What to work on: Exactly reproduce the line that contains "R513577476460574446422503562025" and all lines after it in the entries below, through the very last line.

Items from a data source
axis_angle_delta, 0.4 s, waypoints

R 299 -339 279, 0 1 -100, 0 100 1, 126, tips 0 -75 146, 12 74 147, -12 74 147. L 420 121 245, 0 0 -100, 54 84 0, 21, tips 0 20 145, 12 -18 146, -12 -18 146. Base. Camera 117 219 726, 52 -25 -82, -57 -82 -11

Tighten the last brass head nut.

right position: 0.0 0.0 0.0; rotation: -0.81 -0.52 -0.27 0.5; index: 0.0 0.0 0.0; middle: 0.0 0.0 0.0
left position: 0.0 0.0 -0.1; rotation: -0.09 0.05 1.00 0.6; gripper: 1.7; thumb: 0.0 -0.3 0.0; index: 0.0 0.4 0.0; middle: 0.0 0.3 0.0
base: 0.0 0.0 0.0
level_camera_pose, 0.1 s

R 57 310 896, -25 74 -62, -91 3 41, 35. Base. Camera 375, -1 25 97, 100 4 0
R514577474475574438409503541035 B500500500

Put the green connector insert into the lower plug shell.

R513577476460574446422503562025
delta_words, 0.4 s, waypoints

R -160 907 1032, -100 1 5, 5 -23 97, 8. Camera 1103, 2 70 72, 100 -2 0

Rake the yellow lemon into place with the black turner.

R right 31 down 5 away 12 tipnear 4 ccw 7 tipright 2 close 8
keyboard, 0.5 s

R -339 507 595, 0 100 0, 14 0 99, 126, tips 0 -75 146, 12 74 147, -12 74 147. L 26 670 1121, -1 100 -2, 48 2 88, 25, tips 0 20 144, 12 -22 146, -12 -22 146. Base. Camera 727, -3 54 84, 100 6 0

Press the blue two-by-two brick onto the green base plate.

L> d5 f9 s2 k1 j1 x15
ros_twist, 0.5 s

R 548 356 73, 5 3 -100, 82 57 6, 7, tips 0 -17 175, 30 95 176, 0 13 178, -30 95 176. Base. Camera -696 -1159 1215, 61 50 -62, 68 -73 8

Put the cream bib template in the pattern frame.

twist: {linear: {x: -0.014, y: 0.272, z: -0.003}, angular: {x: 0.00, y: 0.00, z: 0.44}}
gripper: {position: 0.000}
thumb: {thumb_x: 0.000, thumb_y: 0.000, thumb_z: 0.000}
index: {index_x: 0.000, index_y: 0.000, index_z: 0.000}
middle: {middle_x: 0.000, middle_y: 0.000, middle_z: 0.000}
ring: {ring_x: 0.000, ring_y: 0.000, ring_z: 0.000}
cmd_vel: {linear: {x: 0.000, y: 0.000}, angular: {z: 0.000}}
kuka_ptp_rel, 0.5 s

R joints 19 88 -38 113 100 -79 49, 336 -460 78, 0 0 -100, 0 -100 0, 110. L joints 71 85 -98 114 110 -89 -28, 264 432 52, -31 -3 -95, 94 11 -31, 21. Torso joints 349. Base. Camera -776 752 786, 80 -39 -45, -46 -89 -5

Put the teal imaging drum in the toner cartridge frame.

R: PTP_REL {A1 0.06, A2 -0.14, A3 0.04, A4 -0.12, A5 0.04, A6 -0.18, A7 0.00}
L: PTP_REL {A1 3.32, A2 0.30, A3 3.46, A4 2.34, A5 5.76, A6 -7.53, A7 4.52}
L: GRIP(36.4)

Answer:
R513577476460574446422503562025
delta_words, 0.4 s, waypoints

R -160 907 1032, -100 1 5, 5 -23 97, 8. Camera 1103, 2 70 72, 100 -2 0

Rake the yellow lemon into place with the black turner.

R right 31 down 5 away 12 tipnear 4 ccw 7 tipright 2 close 8
keyboard, 0.5 s

R -339 507 595, 0 100 0, 14 0 99, 126, tips 0 -75 146, 12 74 147, -12 74 147. L 26 670 1121, -1 100 -2, 48 2 88, 25, tips 0 20 144, 12 -22 146, -12 -22 146. Base. Camera 727, -3 54 84, 100 6 0

Press the blue two-by-two brick onto the green base plate.

L> d5 f9 s2 k1 j1 x15
ros_twist, 0.5 s

R 548 356 73, 5 3 -100, 82 57 6, 7, tips 0 -17 175, 30 95 176, 0 13 178, -30 95 176. Base. Camera -696 -1159 1215, 61 50 -62, 68 -73 8

Put the cream bib template in the pattern frame.

twist: {linear: {x: -0.014, y: 0.272, z: -0.003}, angular: {x: 0.00, y: 0.00, z: 0.44}}
gripper: {position: 0.000}
thumb: {thumb_x: 0.000, thumb_y: 0.000, thumb_z: 0.000}
index: {index_x: 0.000, index_y: 0.000, index_z: 0.000}
middle: {middle_x: 0.000, middle_y: 0.000, middle_z: 0.000}
ring: {ring_x: 0.000, ring_y: 0.000, ring_z: 0.000}
cmd_vel: {linear: {x: 0.000, y: 0.000}, angular: {z: 0.000}}
kuka_ptp_rel, 0.5 s

R joints 19 88 -38 113 100 -79 49, 336 -460 78, 0 0 -100, 0 -100 0, 110. L joints 71 85 -98 114 110 -89 -28, 264 432 52, -31 -3 -95, 94 11 -31, 21. Torso joints 349. Base. Camera -776 752 786, 80 -39 -45, -46 -89 -5

Put the teal imaging drum in the toner cartridge frame.

R: PTP_REL {A1 0.06, A2 -0.14, A3 0.04, A4 -0.12, A5 0.04, A6 -0.18, A7 0.00}
L: PTP_REL {A1 3.32, A2 0.30, A3 3.46, A4 2.34, A5 5.76, A6 -7.53, A7 4.52}
L: GRIP(36.4)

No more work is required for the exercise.